Bug 1 — summary row in random position

Step 1 — what addcoltotals does mechanically

testAddColTotalsTotalWithTotalField:

source=accounts | where age > 25 | fields age, balance | addcoltotals

Lowering produces:

LogicalUnion(all=[true])
  LogicalProject(age, balance)                       ← N data rows
    <upstream filter + scan>
  LogicalProject(age, balance)                       ← exactly 1 summary row
    LogicalAggregate(group=[{}], age=[SUM(age)], balance=[SUM(balance)])
      <upstream filter + scan>

Step 2 — on v2 (serial), UNION ALL preserves input order

The Calcite enumerable adapter executes UNION ALL by emitting the first input's tuples, then the second's:

rows[0]      data
rows[1]      data
…
rows[n-2]    data
rows[n-1]    summary   ← always last

verifyColTotals (the test helper) inspects rows[length-1] and asserts rows[length-1].age == sum(rows[0..length-2].age). Passes.

Step 3 — on DataFusion (parallel), UNION ALL doesn't preserve input order

SQL UNION ALL gives no ordering guarantee, and DataFusion's UnionExec interleaves its inputs' partitions as they're ready. One observed run:

rows[0]    data
rows[1]    data
…
rows[k]    summary   ← arbitrary position
…
rows[n-1]  data      ← just another account

Step 4 — exactly what the IT fails on

expected:<35.0> but was:<48323.0>

Working backwards: let T be the true age-total (the summary row's age). The misplaced summary row sits inside rows[0..length-2], so the client's cColTotals = sum(rows[0..length-2].age) = T + (T − 35) = 2T − 35. Solving 48323 = 2T − 35 gives T ≈ 24179. The numbers prove the bug is "summary row not last," not a wrong total. Across 3 runs we saw 2/6, 4/6, 4/6 — different tests failing each time.

Step 5 — a downstream PPL sort can't fix this

Adding | sort age after addcoltotals reorders by age, but the summary's age (24179) is a real numeric value indistinguishable from a data row, so the summary still doesn't land in any predictable position. There's no field that says "I'm the summary." The lowering itself has to encode it.

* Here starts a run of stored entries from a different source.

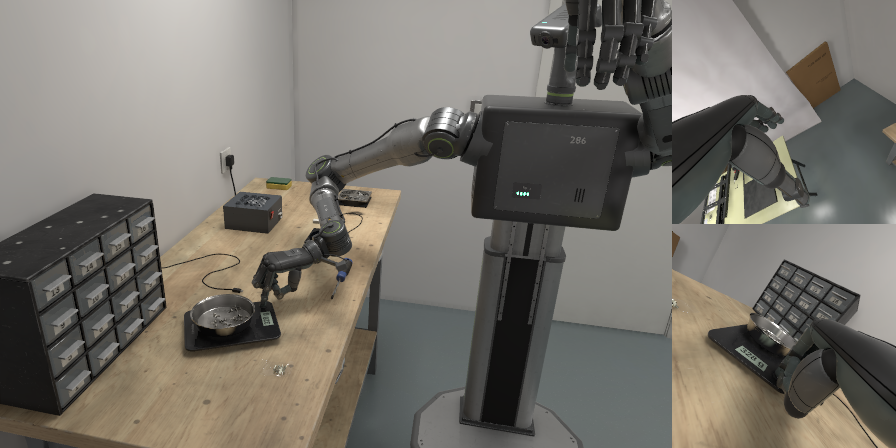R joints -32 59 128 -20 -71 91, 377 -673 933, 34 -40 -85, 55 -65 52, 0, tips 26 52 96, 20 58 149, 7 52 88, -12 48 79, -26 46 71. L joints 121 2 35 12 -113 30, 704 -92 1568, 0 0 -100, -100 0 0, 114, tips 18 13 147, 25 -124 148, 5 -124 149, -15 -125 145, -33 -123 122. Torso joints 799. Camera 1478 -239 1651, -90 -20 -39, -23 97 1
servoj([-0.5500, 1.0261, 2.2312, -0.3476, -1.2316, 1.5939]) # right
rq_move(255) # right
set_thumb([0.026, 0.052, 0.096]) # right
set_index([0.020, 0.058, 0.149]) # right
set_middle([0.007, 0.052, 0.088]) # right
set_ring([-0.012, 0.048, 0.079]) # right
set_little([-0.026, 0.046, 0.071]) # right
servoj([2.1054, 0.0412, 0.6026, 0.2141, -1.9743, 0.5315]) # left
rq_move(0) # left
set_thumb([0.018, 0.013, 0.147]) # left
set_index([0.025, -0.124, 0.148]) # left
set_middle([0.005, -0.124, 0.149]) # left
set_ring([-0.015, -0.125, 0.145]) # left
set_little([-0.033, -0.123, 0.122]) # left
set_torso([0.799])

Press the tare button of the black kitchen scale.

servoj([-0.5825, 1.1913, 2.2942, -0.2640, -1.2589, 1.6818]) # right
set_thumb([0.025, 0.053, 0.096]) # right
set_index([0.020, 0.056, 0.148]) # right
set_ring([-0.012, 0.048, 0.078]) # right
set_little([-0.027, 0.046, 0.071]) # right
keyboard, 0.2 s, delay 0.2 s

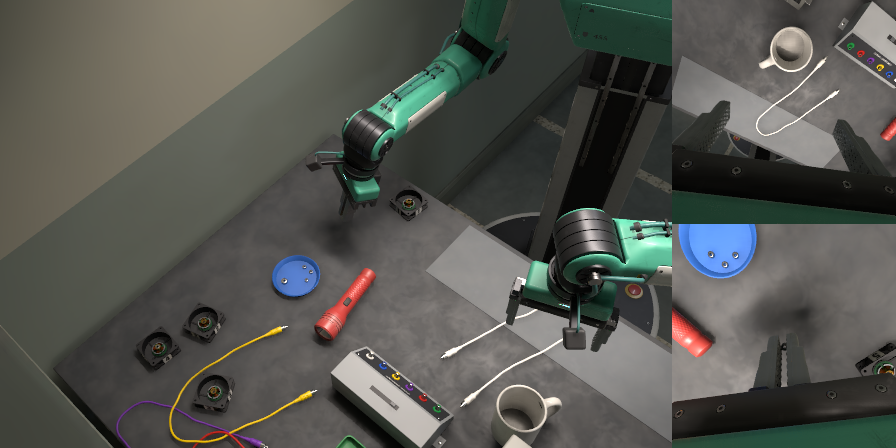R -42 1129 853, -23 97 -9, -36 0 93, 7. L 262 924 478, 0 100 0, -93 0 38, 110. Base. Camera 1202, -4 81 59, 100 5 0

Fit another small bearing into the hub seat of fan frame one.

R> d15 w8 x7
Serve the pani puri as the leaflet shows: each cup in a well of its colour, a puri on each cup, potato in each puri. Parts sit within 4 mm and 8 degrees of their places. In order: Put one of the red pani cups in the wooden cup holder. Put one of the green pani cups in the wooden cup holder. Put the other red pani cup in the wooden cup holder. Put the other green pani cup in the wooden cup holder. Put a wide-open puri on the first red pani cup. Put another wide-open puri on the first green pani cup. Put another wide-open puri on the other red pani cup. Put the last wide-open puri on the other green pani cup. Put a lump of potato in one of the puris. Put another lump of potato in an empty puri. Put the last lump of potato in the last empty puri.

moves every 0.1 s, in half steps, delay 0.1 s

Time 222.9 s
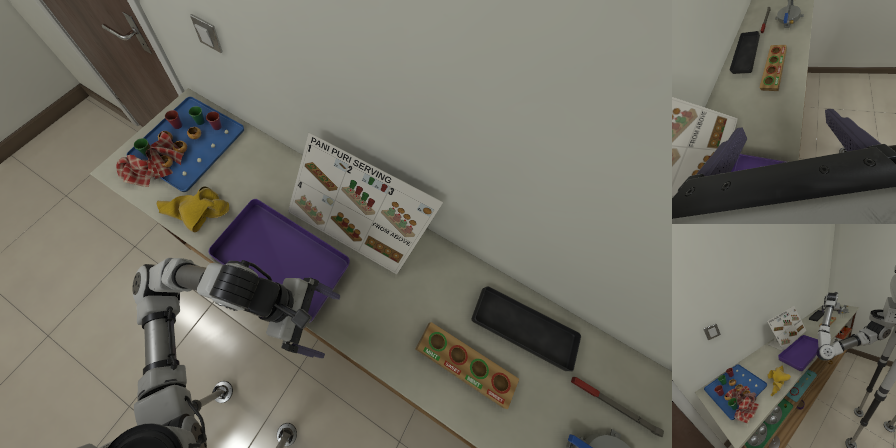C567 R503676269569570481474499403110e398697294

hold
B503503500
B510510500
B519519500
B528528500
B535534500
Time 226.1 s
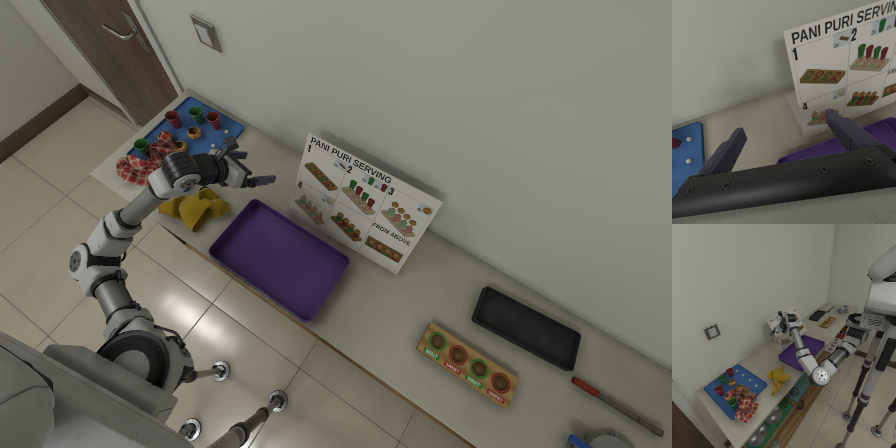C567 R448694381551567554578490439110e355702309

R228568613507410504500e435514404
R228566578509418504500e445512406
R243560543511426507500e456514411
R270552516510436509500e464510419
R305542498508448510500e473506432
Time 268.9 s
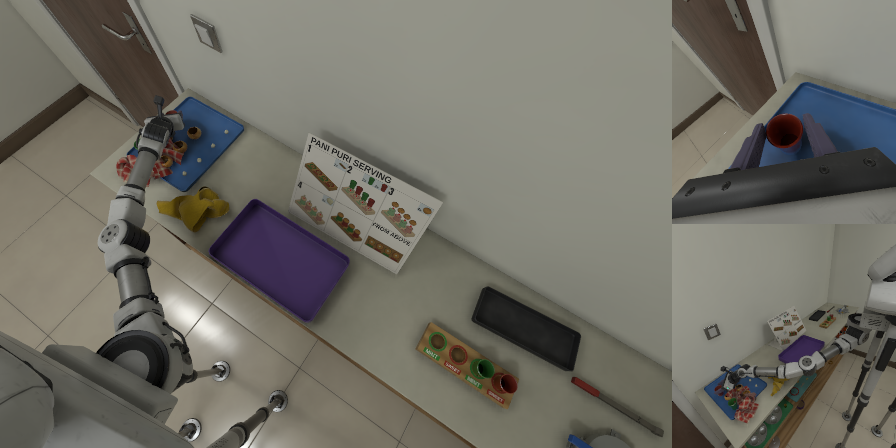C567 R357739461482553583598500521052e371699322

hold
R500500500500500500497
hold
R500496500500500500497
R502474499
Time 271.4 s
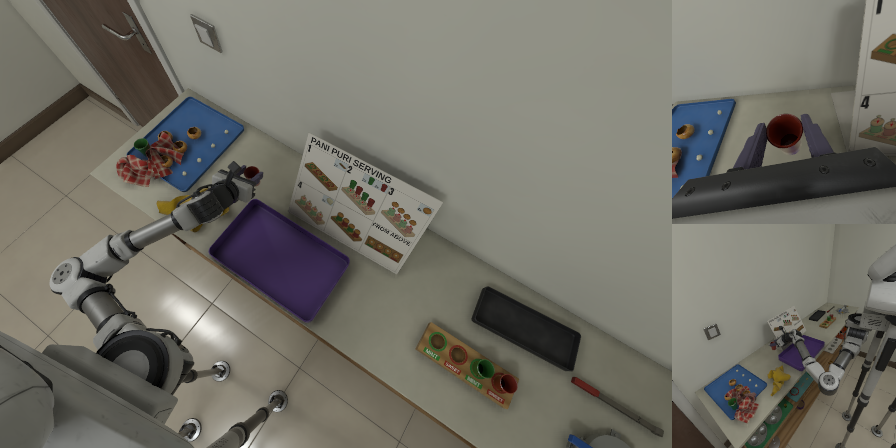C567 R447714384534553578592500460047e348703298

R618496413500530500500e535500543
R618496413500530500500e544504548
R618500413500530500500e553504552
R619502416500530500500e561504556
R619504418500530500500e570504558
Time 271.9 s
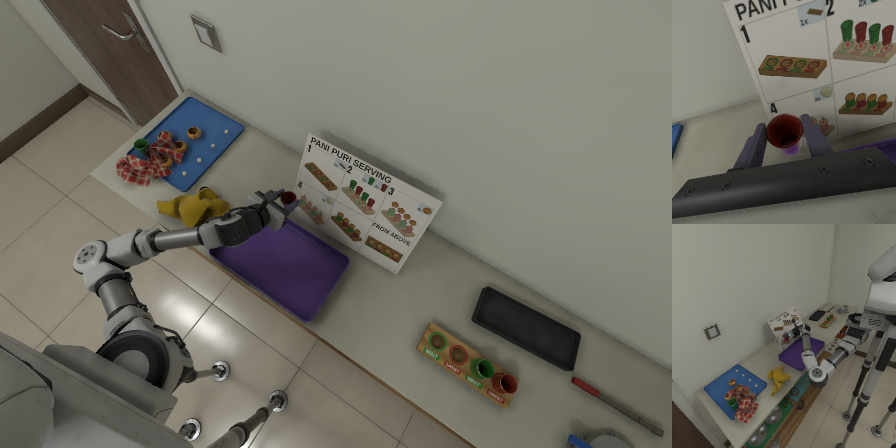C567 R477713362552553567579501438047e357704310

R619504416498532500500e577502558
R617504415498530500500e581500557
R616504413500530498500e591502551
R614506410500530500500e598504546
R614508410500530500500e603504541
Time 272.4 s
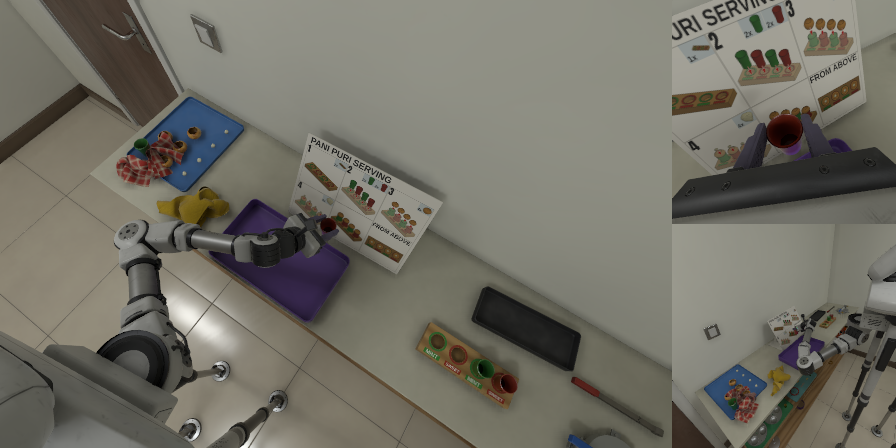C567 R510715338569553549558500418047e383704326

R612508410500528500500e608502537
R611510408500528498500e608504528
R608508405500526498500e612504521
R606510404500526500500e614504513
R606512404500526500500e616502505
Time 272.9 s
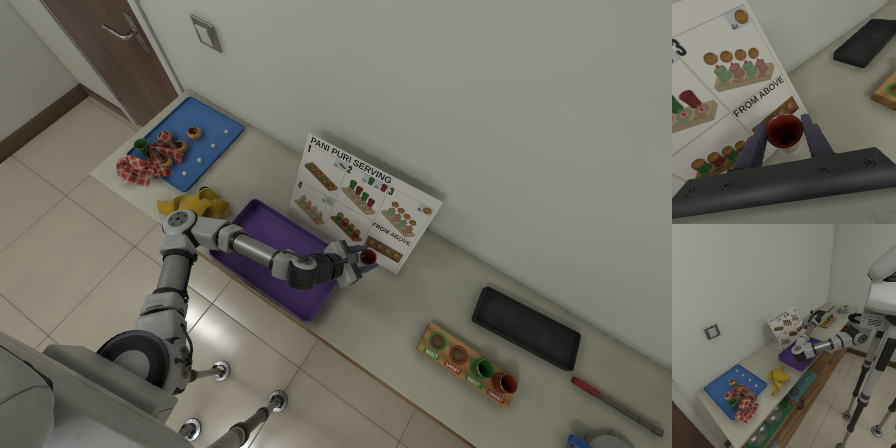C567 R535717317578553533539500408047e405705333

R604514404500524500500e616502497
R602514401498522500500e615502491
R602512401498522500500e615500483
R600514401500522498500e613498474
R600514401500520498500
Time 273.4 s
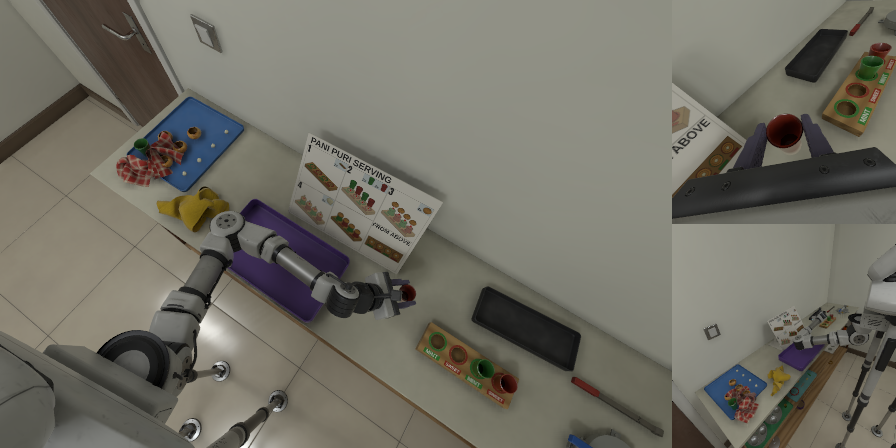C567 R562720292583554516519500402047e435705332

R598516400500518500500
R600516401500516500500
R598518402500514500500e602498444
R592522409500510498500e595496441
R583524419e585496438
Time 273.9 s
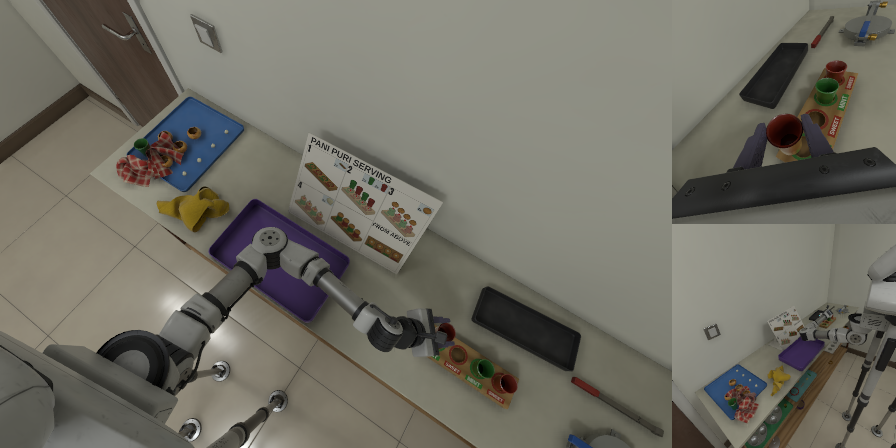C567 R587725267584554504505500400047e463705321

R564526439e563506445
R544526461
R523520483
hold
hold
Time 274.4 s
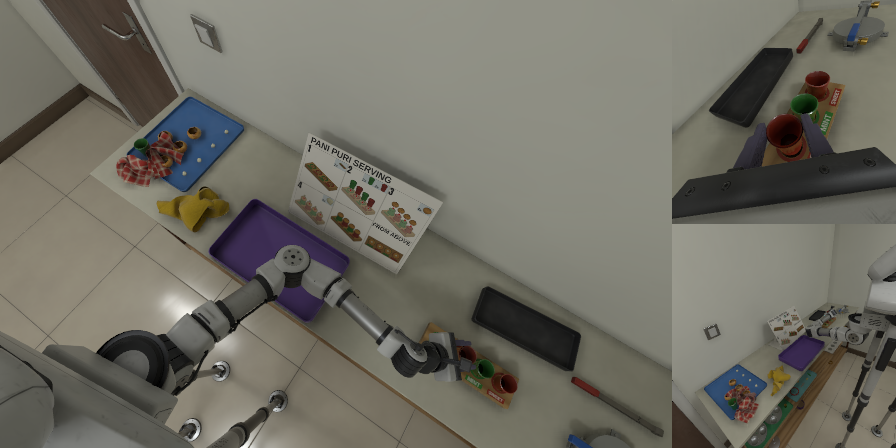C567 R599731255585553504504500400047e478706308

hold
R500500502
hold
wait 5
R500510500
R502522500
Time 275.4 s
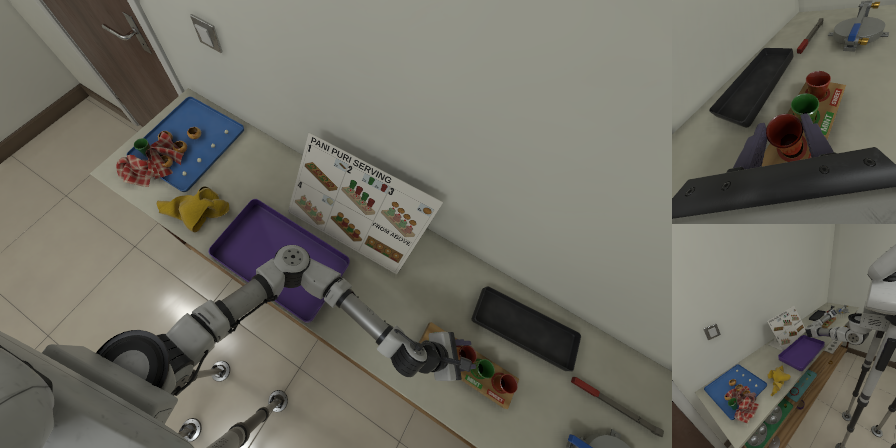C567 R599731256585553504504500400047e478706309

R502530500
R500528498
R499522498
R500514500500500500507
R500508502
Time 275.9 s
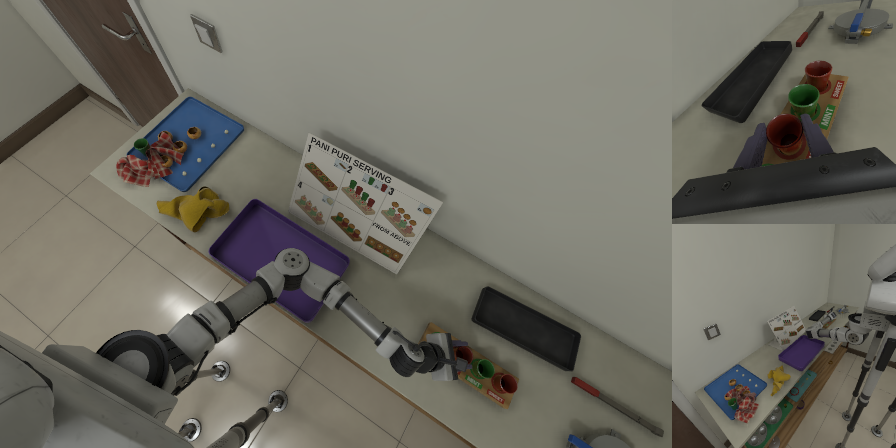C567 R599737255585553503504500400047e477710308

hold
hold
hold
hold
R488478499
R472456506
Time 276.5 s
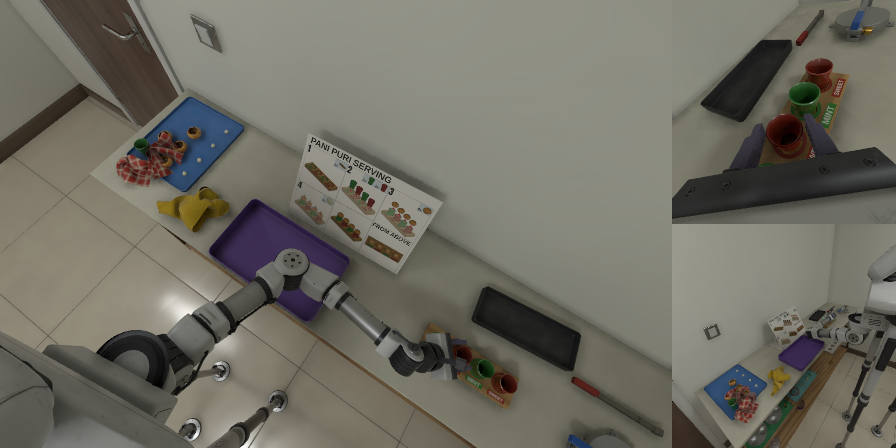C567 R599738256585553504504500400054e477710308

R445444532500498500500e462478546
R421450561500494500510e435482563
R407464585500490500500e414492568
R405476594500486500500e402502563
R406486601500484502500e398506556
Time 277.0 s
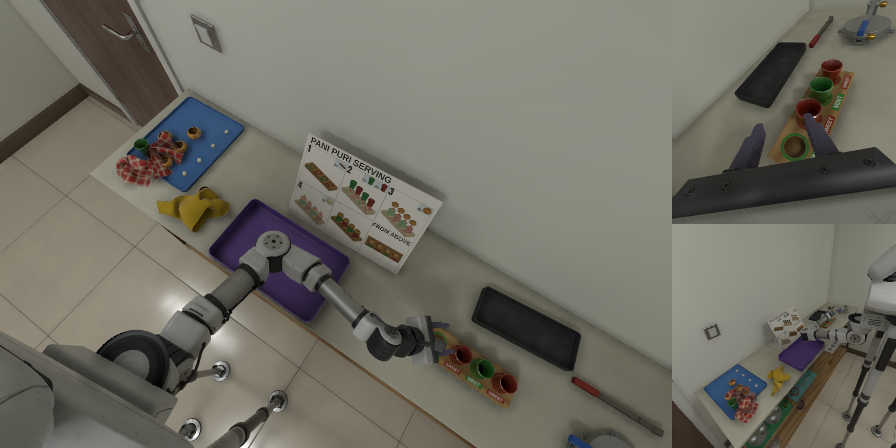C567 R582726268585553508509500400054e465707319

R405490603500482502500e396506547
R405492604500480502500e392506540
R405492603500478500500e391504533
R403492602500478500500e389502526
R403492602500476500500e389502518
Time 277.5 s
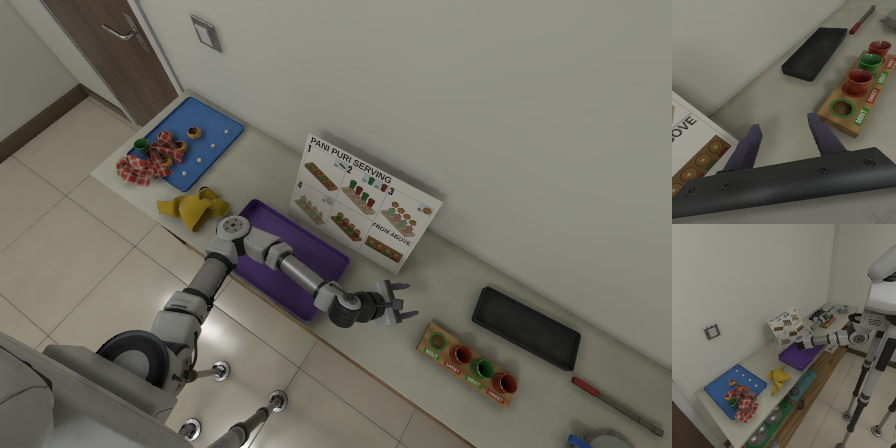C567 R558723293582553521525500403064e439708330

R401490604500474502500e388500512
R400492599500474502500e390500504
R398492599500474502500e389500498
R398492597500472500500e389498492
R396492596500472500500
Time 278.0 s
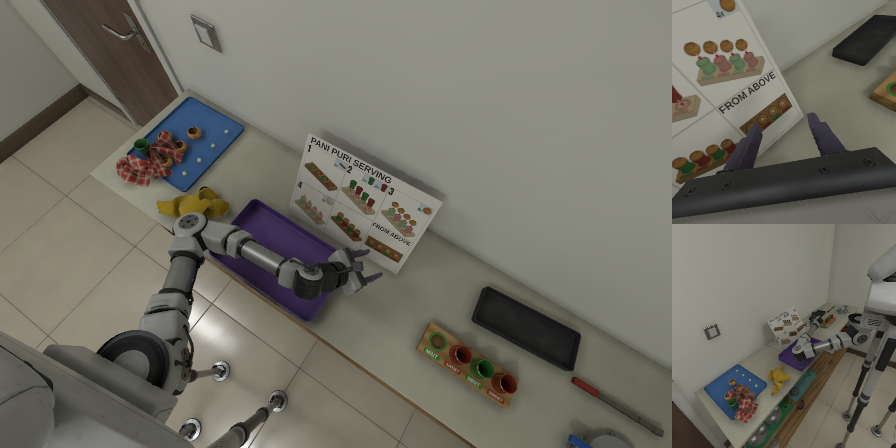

Where the offending union(true) is emitted

CalciteRelNodeVisitor#buildAddRowTotalAggregate:

RelNode totalsRow = context.relBuilder.build();
// 4. Union original data with totals row
context.relBuilder.push(originalData);
context.relBuilder.push(totalsRow);
context.relBuilder.union(true); // Use UNION ALL to preserve order

End-to-end path:

PPL "| addcoltotals"
   ↓  parser → AST AddColTotals
visitAddColTotals → buildAddRowTotalAggregate
   ↓  push(data) + push(totalsRow) + union(true)   ← no marker, no sort
LogicalUnion(all=[true])
   ↓  Calcite → Substrait
DataFusion's UnionExec emits tuples in arrival order across partitions

The comment // Use UNION ALL to preserve order was wishful — SQL UNION ALL has no ordering guarantee.

Fix

Tag each branch with a constant ordering key (0 on data rows, 1 on the summary row), UNION ALL, sort by the key, then projectExcept to drop it. The summary row is now > every data row on the sort key, so it sorts last on every backend:

RelNode totalsRow = context.relBuilder.build();
// 4. Union original data with totals row.
// UNION ALL does not guarantee row order, and some backends (e.g. DataFusion on the
// analytics-engine route) do not preserve input order, so the summary row can land
// anywhere. Tag each branch with a constant ordering key (0 = data rows, 1 = summary row),
// union, sort on it so the summary row is deterministically last, then drop the helper.
context.relBuilder.push(originalData);
context.relBuilder.projectPlus(
    context.relBuilder.alias(context.relBuilder.literal(0), ORDER_COLUMN_FOR_ADDCOLTOTALS));
RelNode dataWithOrder = context.relBuilder.build();
context.relBuilder.push(totalsRow);
context.relBuilder.projectPlus(
    context.relBuilder.alias(context.relBuilder.literal(1), ORDER_COLUMN_FOR_ADDCOLTOTALS));
RelNode totalsWithOrder = context.relBuilder.build();
context.relBuilder.push(dataWithOrder);
context.relBuilder.push(totalsWithOrder);
context.relBuilder.union(true); // UNION ALL
context.relBuilder.sort(context.relBuilder.field(ORDER_COLUMN_FOR_ADDCOLTOTALS));
context.relBuilder.projectExcept(context.relBuilder.field(ORDER_COLUMN_FOR_ADDCOLTOTALS));

Reuses the sort + projectExcept idiom that streamstats already uses in the same visitor. New PlanUtils.ORDER_COLUMN_FOR_ADDCOLTOTALS = "_addcoltotals_order_". No behavior change on v2 (which already happened to produce this order).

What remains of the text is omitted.